Improved Safety and Tolerability Compared with Current Therapies is Another Key Market Access Lever for Emerging Neuropathic Pain Therapies, According to a New Report from Decision Resources
May 28, 2013—Burlington, Mass. —Decision Resources, one of the world’s leading research and advisory firms for pharmaceutical and healthcare issues, finds that expanded labeling for additional neuropathic pain (NP) populations and/or broader NP labeling (peripheral NP) will not ensure increased physician prescribing or improved formulary coverage. Instead, survey findings reveal that primary care physicians, pain specialists and neurologists are comfortable prescribing NP therapies to an array of NP populations for which the agents are not specifically labeled, and the majority of surveyed managed care organization (MCO) directors will reimburse these therapies for any form of NP, at the physician’s discretion.

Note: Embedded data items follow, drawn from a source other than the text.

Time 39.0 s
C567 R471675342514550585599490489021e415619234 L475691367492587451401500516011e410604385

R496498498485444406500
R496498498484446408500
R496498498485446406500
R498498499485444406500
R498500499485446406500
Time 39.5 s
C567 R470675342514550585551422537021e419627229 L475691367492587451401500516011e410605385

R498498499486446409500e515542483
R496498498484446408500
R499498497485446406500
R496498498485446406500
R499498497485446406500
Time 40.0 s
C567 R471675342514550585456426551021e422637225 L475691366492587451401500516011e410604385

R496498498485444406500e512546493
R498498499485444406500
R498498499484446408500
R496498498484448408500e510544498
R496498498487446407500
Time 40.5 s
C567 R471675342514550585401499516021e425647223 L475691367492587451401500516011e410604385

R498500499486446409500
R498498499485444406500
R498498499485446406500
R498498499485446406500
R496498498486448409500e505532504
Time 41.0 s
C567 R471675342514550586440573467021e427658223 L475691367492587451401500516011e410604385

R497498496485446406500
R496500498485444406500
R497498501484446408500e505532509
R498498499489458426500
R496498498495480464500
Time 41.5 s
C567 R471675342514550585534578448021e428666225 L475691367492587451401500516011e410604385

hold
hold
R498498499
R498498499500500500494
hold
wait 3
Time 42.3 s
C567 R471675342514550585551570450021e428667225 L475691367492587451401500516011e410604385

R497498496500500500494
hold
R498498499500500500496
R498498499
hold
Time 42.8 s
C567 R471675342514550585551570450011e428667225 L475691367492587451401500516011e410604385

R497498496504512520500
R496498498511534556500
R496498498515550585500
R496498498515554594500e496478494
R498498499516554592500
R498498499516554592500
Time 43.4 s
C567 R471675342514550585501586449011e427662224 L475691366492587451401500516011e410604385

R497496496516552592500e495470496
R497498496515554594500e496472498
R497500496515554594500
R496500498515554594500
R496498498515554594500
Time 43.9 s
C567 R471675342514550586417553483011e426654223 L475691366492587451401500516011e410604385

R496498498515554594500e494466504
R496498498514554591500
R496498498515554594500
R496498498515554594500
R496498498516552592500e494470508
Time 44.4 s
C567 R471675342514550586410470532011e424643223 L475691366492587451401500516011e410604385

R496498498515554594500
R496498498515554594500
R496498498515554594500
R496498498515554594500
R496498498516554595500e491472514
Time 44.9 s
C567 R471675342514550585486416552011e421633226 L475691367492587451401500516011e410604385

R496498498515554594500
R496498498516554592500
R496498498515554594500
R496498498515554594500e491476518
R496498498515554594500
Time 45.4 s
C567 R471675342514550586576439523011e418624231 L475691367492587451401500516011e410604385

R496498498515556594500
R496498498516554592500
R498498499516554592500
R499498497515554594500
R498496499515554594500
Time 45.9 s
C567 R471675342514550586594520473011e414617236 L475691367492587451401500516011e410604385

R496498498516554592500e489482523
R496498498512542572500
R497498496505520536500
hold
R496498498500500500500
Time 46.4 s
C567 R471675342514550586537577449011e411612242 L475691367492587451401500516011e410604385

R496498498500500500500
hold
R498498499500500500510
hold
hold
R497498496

“Most surveyed payers recognize the difficulty in treating NP and agree that reimbursement for NP will be less restrictive than reimbursement for other forms of chronic pain,” said Decision Resources Principal Business Insights Analyst Andrea Buurma. “However, newer agents like Depomed’s Gralise and XenoPort’s Horizant face more restrictive coverage on surveyed payers’ commercial plans and Medicare prescription drug plans, likely because these agents’ parent molecule, gabapentin, is available generically and has widespread, favorable formulary coverage.”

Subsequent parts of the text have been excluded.